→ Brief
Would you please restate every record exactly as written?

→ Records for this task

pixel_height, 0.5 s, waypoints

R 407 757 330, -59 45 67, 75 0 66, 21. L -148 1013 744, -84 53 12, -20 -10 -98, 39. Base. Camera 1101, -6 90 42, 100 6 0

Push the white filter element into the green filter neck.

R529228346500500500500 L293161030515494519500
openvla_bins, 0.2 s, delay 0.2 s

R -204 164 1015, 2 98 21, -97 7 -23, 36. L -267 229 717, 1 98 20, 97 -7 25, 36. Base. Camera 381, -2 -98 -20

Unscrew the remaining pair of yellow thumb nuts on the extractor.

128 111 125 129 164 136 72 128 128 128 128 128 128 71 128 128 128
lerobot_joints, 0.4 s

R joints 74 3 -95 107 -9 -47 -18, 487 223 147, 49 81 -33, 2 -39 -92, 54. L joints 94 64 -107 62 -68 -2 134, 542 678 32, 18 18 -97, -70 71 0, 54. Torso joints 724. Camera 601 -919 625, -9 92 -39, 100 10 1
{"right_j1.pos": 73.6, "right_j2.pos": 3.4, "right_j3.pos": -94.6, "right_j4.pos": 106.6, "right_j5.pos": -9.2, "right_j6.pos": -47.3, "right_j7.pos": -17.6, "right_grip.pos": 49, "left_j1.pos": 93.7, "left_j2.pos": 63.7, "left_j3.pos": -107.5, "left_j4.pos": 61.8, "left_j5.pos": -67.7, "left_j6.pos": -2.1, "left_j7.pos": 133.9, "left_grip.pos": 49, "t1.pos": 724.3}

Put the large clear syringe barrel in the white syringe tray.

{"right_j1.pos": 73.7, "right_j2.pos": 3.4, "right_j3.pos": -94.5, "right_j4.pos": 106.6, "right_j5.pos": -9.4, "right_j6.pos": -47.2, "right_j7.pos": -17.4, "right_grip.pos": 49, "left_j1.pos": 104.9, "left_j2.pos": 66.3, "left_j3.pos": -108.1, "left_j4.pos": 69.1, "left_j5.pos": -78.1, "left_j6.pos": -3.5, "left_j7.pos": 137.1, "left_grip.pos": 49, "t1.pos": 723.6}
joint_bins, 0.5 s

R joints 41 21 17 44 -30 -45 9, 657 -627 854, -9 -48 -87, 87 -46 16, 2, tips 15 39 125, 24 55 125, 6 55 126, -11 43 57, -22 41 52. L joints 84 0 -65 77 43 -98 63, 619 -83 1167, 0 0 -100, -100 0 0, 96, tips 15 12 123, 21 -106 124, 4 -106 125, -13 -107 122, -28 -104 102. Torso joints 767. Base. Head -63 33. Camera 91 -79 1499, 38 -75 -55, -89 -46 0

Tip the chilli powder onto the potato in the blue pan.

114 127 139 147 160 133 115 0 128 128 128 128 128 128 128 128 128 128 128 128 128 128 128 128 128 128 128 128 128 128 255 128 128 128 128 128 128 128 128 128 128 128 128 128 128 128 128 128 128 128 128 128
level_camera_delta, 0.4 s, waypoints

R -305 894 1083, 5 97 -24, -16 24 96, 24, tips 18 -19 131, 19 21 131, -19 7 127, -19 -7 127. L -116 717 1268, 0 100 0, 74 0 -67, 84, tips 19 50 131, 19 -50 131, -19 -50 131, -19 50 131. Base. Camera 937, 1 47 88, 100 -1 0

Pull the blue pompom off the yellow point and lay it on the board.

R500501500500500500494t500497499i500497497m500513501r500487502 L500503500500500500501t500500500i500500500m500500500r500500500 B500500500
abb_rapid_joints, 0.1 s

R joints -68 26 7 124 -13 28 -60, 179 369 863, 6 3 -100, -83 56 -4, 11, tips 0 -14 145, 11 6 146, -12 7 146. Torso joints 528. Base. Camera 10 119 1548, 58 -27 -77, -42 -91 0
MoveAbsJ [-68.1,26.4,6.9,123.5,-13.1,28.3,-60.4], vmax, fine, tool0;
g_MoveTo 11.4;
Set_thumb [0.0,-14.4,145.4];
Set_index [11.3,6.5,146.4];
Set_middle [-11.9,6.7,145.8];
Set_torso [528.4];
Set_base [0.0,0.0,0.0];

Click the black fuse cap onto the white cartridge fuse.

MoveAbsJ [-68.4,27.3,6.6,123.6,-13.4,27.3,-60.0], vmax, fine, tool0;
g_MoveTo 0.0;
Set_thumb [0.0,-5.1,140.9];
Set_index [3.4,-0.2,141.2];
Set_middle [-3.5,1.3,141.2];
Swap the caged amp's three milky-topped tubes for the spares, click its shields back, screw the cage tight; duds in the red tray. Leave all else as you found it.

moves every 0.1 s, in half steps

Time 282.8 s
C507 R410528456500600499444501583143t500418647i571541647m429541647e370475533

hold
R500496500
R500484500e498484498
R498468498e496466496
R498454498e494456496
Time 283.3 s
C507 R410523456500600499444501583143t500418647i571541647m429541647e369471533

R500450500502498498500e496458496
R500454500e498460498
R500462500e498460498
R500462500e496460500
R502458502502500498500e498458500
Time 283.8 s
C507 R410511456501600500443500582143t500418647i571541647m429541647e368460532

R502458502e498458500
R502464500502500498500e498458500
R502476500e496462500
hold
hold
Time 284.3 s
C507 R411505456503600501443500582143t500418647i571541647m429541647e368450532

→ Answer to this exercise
pixel_height, 0.5 s, waypoints

R 407 757 330, -59 45 67, 75 0 66, 21. L -148 1013 744, -84 53 12, -20 -10 -98, 39. Base. Camera 1101, -6 90 42, 100 6 0

Push the white filter element into the green filter neck.

R529228346500500500500 L293161030515494519500
openvla_bins, 0.2 s, delay 0.2 s

R -204 164 1015, 2 98 21, -97 7 -23, 36. L -267 229 717, 1 98 20, 97 -7 25, 36. Base. Camera 381, -2 -98 -20

Unscrew the remaining pair of yellow thumb nuts on the extractor.

128 111 125 129 164 136 72 128 128 128 128 128 128 71 128 128 128
lerobot_joints, 0.4 s

R joints 74 3 -95 107 -9 -47 -18, 487 223 147, 49 81 -33, 2 -39 -92, 54. L joints 94 64 -107 62 -68 -2 134, 542 678 32, 18 18 -97, -70 71 0, 54. Torso joints 724. Camera 601 -919 625, -9 92 -39, 100 10 1
{"right_j1.pos": 73.6, "right_j2.pos": 3.4, "right_j3.pos": -94.6, "right_j4.pos": 106.6, "right_j5.pos": -9.2, "right_j6.pos": -47.3, "right_j7.pos": -17.6, "right_grip.pos": 49, "left_j1.pos": 93.7, "left_j2.pos": 63.7, "left_j3.pos": -107.5, "left_j4.pos": 61.8, "left_j5.pos": -67.7, "left_j6.pos": -2.1, "left_j7.pos": 133.9, "left_grip.pos": 49, "t1.pos": 724.3}

Put the large clear syringe barrel in the white syringe tray.

{"right_j1.pos": 73.7, "right_j2.pos": 3.4, "right_j3.pos": -94.5, "right_j4.pos": 106.6, "right_j5.pos": -9.4, "right_j6.pos": -47.2, "right_j7.pos": -17.4, "right_grip.pos": 49, "left_j1.pos": 104.9, "left_j2.pos": 66.3, "left_j3.pos": -108.1, "left_j4.pos": 69.1, "left_j5.pos": -78.1, "left_j6.pos": -3.5, "left_j7.pos": 137.1, "left_grip.pos": 49, "t1.pos": 723.6}
joint_bins, 0.5 s

R joints 41 21 17 44 -30 -45 9, 657 -627 854, -9 -48 -87, 87 -46 16, 2, tips 15 39 125, 24 55 125, 6 55 126, -11 43 57, -22 41 52. L joints 84 0 -65 77 43 -98 63, 619 -83 1167, 0 0 -100, -100 0 0, 96, tips 15 12 123, 21 -106 124, 4 -106 125, -13 -107 122, -28 -104 102. Torso joints 767. Base. Head -63 33. Camera 91 -79 1499, 38 -75 -55, -89 -46 0

Tip the chilli powder onto the potato in the blue pan.

114 127 139 147 160 133 115 0 128 128 128 128 128 128 128 128 128 128 128 128 128 128 128 128 128 128 128 128 128 128 255 128 128 128 128 128 128 128 128 128 128 128 128 128 128 128 128 128 128 128 128 128
level_camera_delta, 0.4 s, waypoints

R -305 894 1083, 5 97 -24, -16 24 96, 24, tips 18 -19 131, 19 21 131, -19 7 127, -19 -7 127. L -116 717 1268, 0 100 0, 74 0 -67, 84, tips 19 50 131, 19 -50 131, -19 -50 131, -19 50 131. Base. Camera 937, 1 47 88, 100 -1 0

Pull the blue pompom off the yellow point and lay it on the board.

R500501500500500500494t500497499i500497497m500513501r500487502 L500503500500500500501t500500500i500500500m500500500r500500500 B500500500
abb_rapid_joints, 0.1 s

R joints -68 26 7 124 -13 28 -60, 179 369 863, 6 3 -100, -83 56 -4, 11, tips 0 -14 145, 11 6 146, -12 7 146. Torso joints 528. Base. Camera 10 119 1548, 58 -27 -77, -42 -91 0
MoveAbsJ [-68.1,26.4,6.9,123.5,-13.1,28.3,-60.4], vmax, fine, tool0;
g_MoveTo 11.4;
Set_thumb [0.0,-14.4,145.4];
Set_index [11.3,6.5,146.4];
Set_middle [-11.9,6.7,145.8];
Set_torso [528.4];
Set_base [0.0,0.0,0.0];

Click the black fuse cap onto the white cartridge fuse.

MoveAbsJ [-68.4,27.3,6.6,123.6,-13.4,27.3,-60.0], vmax, fine, tool0;
g_MoveTo 0.0;
Set_thumb [0.0,-5.1,140.9];
Set_index [3.4,-0.2,141.2];
Set_middle [-3.5,1.3,141.2];
Swap the caged amp's three milky-topped tubes for the spares, click its shields back, screw the cage tight; duds in the red tray. Leave all else as you found it.

moves every 0.1 s, in half steps

Time 282.8 s
C507 R410528456500600499444501583143t500418647i571541647m429541647e370475533

hold
R500496500
R500484500e498484498
R498468498e496466496
R498454498e494456496
Time 283.3 s
C507 R410523456500600499444501583143t500418647i571541647m429541647e369471533

R500450500502498498500e496458496
R500454500e498460498
R500462500e498460498
R500462500e496460500
R502458502502500498500e498458500
Time 283.8 s
C507 R410511456501600500443500582143t500418647i571541647m429541647e368460532

R502458502e498458500
R502464500502500498500e498458500
R502476500e496462500
hold
hold
Time 284.3 s
C507 R411505456503600501443500582143t500418647i571541647m429541647e368450532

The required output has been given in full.